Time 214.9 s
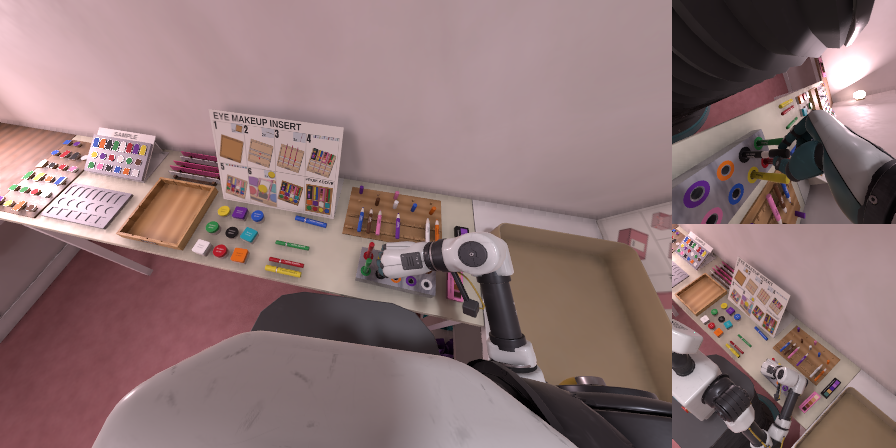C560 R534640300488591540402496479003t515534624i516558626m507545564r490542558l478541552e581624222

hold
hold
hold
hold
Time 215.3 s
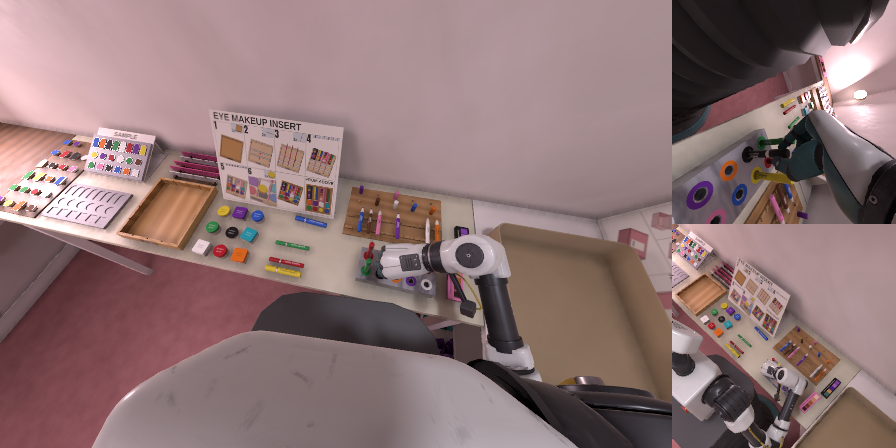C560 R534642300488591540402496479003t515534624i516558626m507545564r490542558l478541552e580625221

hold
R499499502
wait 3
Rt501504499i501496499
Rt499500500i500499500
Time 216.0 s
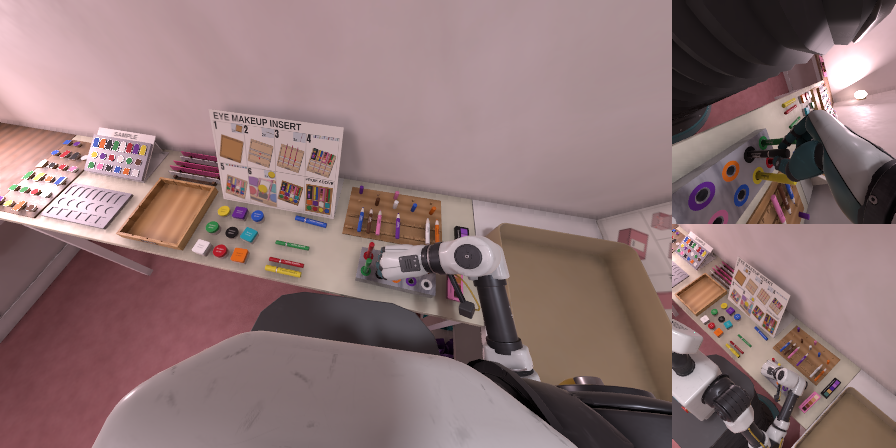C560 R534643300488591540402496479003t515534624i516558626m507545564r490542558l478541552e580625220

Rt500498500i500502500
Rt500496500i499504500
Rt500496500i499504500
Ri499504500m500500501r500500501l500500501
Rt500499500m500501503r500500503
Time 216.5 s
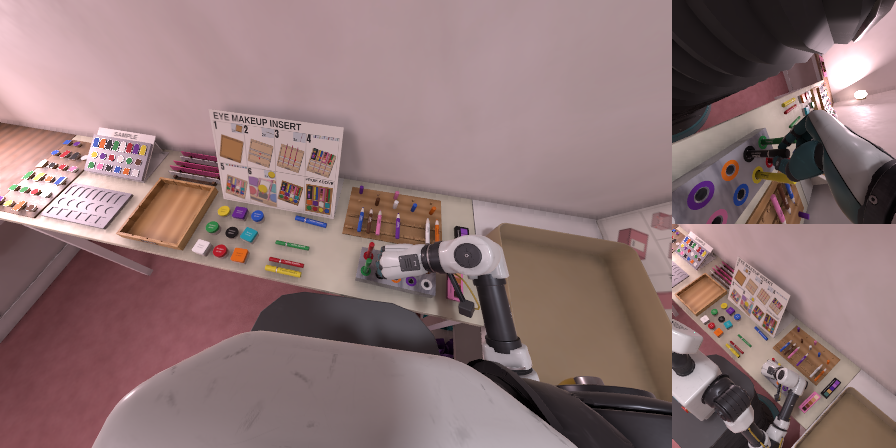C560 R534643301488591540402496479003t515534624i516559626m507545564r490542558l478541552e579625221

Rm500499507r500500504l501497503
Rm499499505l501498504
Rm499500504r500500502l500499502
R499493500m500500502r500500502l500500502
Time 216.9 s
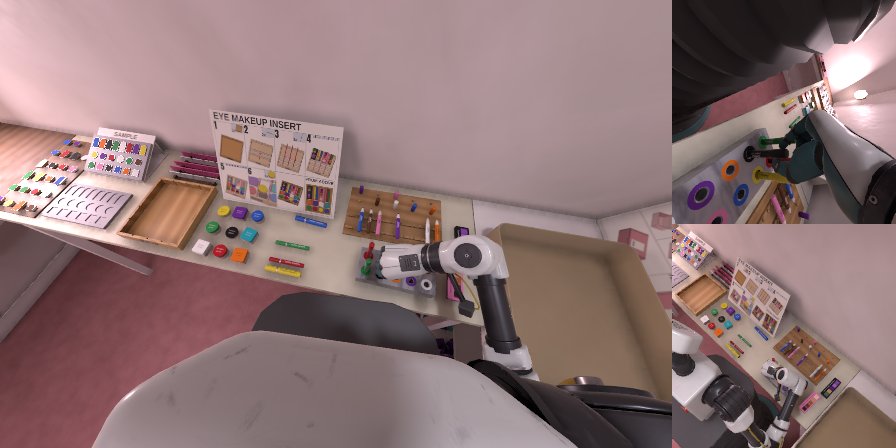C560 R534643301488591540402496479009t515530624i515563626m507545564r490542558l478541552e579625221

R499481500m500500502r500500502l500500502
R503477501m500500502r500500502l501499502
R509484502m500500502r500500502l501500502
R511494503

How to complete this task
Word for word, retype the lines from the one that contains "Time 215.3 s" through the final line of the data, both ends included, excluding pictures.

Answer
Time 215.3 s
C560 R534642300488591540402496479003t515534624i516558626m507545564r490542558l478541552e580625221

hold
R499499502
wait 3
Rt501504499i501496499
Rt499500500i500499500
Time 216.0 s
C560 R534643300488591540402496479003t515534624i516558626m507545564r490542558l478541552e580625220

Rt500498500i500502500
Rt500496500i499504500
Rt500496500i499504500
Ri499504500m500500501r500500501l500500501
Rt500499500m500501503r500500503
Time 216.5 s
C560 R534643301488591540402496479003t515534624i516559626m507545564r490542558l478541552e579625221

Rm500499507r500500504l501497503
Rm499499505l501498504
Rm499500504r500500502l500499502
R499493500m500500502r500500502l500500502
Time 216.9 s
C560 R534643301488591540402496479009t515530624i515563626m507545564r490542558l478541552e579625221

R499481500m500500502r500500502l500500502
R503477501m500500502r500500502l501499502
R509484502m500500502r500500502l501500502
R511494503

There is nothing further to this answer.